Maybank revives sub debt plan

The Federation''s largest bank sends out an informal RFP (request for proposals) for a new international subordinated dollar bond.

For the third time in as many years, Maybank is considering raising up to $300 million from the international subordinated debt markets and observers believe there is a high probability it will go ahead with a transaction by the end of May at the latest.

A new treasury team is said to be keen launch a 10 non-call five, lower tier 2 issue and although officials have been canvassing pricing levels for a number of months, they have now accelerated the process by asking relationship banks to respond with proposals for a specific structure. These banks include: Barclays, Deutsche, HSBC, JPMorgan, Morgan Stanley and Salomon Smith Barney.

The last time Maybank sought proposals for a similar structure in the summer of 2000, it eventually decided to revert to the loan market with a Standard Chartered and Sumitomo led deal. Then again in early 2001, the bank considered a dollar deal, but instead opted for the domestic bond market where it could source cheaper funds. It subsequently launched an M$610 million ($160.6 million) issue due May 2011, with a five-year call option in May 2006 and coupon of 5.65%.

Pricing considerations, however, are now said to have swung back in favour of the international markets and observers say there are a number of reasons why Maybank wants to raise dollar funds.

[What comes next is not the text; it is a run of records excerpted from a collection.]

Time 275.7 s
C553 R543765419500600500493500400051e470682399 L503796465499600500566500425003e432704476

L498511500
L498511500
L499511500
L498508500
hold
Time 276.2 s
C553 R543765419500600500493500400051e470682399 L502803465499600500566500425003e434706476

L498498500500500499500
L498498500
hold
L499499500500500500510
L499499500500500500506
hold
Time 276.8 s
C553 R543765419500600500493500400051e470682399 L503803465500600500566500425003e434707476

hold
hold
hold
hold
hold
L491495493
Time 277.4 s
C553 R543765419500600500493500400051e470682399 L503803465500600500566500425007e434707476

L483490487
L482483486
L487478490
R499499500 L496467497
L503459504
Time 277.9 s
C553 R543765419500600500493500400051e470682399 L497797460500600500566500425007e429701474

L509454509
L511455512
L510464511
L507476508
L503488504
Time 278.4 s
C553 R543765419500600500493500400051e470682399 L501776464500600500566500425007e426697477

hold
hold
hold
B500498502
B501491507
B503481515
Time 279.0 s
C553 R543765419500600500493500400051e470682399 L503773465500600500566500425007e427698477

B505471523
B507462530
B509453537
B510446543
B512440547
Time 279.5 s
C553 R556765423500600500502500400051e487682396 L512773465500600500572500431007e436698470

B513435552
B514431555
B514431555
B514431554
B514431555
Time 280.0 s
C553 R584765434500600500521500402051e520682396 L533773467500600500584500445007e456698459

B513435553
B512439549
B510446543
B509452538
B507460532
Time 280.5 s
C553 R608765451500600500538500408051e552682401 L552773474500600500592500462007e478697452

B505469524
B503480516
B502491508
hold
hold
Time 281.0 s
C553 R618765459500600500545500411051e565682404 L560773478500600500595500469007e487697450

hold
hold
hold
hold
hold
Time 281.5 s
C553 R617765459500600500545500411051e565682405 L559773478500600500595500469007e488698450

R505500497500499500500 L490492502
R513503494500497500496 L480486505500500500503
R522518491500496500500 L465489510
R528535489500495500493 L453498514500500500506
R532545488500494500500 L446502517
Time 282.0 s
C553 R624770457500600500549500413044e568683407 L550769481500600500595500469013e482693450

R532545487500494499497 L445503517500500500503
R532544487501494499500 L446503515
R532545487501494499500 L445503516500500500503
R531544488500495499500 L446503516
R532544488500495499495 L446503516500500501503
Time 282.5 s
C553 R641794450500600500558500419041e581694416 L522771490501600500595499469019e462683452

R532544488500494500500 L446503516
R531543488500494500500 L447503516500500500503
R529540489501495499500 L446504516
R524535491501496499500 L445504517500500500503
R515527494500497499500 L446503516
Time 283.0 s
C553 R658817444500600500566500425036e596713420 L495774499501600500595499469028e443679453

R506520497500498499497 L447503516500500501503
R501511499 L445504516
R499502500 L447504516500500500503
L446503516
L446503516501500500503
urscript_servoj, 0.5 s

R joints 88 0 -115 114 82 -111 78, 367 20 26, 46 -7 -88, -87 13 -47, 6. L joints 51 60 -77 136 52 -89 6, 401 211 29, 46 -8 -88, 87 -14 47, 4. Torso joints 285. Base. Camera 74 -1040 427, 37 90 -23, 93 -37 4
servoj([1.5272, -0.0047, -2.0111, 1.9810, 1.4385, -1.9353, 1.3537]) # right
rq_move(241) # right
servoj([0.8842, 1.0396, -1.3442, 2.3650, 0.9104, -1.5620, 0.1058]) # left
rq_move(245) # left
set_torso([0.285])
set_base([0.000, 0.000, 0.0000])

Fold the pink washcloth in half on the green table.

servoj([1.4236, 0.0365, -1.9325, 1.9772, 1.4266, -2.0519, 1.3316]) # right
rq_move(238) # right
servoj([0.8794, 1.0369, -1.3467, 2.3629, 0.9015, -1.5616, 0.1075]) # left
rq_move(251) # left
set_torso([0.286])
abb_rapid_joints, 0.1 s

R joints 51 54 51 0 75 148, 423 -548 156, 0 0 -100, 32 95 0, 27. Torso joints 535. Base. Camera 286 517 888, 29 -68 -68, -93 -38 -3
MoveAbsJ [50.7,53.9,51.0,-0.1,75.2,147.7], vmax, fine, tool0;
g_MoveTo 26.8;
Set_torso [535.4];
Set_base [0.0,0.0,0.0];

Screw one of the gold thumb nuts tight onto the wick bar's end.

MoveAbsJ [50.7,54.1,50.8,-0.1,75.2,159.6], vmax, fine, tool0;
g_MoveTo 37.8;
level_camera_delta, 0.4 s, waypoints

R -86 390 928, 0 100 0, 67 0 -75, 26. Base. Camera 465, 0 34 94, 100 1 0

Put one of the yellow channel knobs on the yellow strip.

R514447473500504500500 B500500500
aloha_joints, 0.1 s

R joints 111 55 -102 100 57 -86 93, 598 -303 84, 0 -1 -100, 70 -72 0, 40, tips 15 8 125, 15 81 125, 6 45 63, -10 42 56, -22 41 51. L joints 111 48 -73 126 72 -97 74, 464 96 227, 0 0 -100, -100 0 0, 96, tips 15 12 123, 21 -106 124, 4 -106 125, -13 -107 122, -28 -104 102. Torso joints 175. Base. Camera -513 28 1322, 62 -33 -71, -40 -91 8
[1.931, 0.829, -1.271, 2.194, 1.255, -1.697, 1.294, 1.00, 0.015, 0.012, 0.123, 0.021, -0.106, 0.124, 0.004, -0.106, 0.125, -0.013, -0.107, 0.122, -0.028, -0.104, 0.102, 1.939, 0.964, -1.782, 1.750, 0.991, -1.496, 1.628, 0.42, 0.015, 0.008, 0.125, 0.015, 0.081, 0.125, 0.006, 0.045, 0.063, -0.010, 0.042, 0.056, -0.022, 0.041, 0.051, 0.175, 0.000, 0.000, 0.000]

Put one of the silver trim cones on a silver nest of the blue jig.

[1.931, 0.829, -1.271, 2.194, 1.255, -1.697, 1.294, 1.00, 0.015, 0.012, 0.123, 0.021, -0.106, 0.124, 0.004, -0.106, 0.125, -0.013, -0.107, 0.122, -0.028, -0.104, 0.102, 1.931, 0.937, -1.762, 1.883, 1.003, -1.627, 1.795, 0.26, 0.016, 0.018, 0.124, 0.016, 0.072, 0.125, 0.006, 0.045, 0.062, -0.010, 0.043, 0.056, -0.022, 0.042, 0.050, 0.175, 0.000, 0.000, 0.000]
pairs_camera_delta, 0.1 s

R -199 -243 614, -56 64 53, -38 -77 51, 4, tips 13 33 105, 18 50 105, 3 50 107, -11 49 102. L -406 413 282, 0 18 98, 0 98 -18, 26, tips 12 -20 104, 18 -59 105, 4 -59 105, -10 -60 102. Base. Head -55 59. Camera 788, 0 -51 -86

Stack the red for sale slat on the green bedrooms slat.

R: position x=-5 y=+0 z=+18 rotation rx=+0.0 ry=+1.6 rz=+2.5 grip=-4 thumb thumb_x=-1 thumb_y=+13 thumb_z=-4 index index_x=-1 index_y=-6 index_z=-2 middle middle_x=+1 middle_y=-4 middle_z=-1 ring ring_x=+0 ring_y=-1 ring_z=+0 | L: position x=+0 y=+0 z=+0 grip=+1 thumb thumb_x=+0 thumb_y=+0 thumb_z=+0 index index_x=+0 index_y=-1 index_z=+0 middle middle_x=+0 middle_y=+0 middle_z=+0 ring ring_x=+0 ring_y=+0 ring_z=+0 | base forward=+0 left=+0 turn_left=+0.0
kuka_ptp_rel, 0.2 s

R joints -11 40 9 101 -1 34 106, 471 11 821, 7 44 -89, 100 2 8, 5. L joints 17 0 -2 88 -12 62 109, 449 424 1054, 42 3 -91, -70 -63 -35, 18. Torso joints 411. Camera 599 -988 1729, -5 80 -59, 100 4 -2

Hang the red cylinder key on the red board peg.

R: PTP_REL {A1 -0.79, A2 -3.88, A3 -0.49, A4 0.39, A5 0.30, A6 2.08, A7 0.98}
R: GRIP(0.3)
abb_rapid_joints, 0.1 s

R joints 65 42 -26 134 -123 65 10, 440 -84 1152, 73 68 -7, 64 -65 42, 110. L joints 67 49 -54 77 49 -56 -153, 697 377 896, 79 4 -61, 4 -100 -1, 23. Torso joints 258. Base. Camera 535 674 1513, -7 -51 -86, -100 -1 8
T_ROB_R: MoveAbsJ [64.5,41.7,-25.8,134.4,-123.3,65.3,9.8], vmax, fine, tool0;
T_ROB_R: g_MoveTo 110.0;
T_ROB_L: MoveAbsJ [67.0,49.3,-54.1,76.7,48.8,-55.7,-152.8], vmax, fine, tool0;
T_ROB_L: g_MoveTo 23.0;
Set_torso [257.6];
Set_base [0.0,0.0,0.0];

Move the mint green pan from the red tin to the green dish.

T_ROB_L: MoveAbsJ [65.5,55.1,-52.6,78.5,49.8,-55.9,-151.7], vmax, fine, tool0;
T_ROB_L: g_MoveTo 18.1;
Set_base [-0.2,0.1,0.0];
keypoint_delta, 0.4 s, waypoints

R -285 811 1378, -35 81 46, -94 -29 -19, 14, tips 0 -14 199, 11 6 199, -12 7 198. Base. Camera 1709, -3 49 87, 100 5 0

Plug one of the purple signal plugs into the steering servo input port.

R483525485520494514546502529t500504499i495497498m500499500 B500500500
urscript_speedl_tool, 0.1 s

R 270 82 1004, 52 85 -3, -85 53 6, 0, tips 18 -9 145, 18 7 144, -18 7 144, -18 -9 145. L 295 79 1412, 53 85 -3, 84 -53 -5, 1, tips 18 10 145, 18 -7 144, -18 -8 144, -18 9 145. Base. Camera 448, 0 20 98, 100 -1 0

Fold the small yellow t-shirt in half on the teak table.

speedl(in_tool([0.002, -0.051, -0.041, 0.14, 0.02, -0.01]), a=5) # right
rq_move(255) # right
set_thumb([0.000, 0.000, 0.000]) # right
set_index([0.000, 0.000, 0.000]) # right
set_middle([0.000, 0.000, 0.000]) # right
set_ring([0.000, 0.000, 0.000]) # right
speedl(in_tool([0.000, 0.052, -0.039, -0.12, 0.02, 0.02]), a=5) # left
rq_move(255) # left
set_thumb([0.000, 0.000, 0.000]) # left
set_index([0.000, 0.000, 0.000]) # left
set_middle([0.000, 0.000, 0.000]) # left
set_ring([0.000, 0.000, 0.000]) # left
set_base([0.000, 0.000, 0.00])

Firstly, although the bank's capital ratios remain strong by international standards, they are now at their weakest level since the Asian crisis.

At Year-end June 1997, for example, the bank reported a total CAR of 14%, rising to a high of 15.16% at Year-end 2000 and closing December 2001 at 13.29%. Of this latter figure, tier 1 capital amounts to 9.49%. ROE (return on equity) ended the calendar year at 13.8%

"With consolidation in the Malaysian banking sector continuing to be pushed forwards by the prime minister, the bank may well want a further buffer in case it needs to expand further and take over another domestic competitor," says one bank capital expert.

Maybank is also renowned for an extremely conservative stance towards non-performing loans (NPLs). However, since the overall ratio continued to rise over the latter half of the 2001 calendar year, the bank could well be preparing to write more down. Between December 2000 and December 2001, gross NPL's rose 42.7% from 11.1% to 15.8%.

Most of the figure results from the consolidation of PhileoAllied Bank and Pacific Bank into Maybank's accounts. Neither of the two smaller banks had previously followed Maybank's lead in classifying loans on a three-month past due basis, but had stuck to the regulator's six month minimum. Maybank has also traditionally provisioned against any shortfall of collateral value upfront, although its overall loan loss reserve cover has fallen from an 81% to 85% level throughout the Asian crisis, to a current level of 68.9%.

Observers also suggest that Maybank would like additional dollar capital as its outstanding international deal has started to amortise for regulatory capital purposes. The $250 million 7.125% September 2005 issue for Maybank New York is currently trading on a bid/offer spread of 278bp/265bp to yield 5.8% bid.

At these levels, it is the highest yielding instrument in the Malaysian tier 1 universe and has been consistently compromised by a non-investment grade rating of BB+ from Standard & Poor's. Moody's by contrast has a subordinated debt rating on the issue of Baa2.

As a result, the deal is trading wide of Petronas and Telekom Malaysia, both of which have 2005 transactions outstanding. The former has an August 2005 issue bid at 5.07% on a Treasury spread of 205bp and the latter, an August 2005 at 5.32% or Treasury spread of 230bp bid.

Outside of Malaysia, the best comparables are probably the Hong Kong banks, with both Bank of East Asia and Citic Ka Wah (CKW) having issued 10 non-call five lower tier 2 debt last year. Baa3/BBB- rated CKW has a July 2011 issue bid at 7.5% on a spread of 328bp over Treasuries and Baa2/BBB rated Bank of East Asia, a February 2011 issue bid at 6.3% on 210bp over Treasuries.

Domestically, analysts paint a mixed picture of Maybank. Some remain concerned that while NPLs may have peaked, they are consolidating rather than declining. Others highlight that a recent 5.5% increase in second quarter profit came from lower quality non-interest income.

ING Barings analyst Tay Chin Seng also concludes, "My main issue is with loan growth. Now that Maybank has a much larger M$90 billion loan portfolio, it will be hard to grow it further. At the moment everyone is pinning their hopes on increased economic growth over the second half of the year."

On January 1, the government cut its economic forecast from 5% to 3% this year.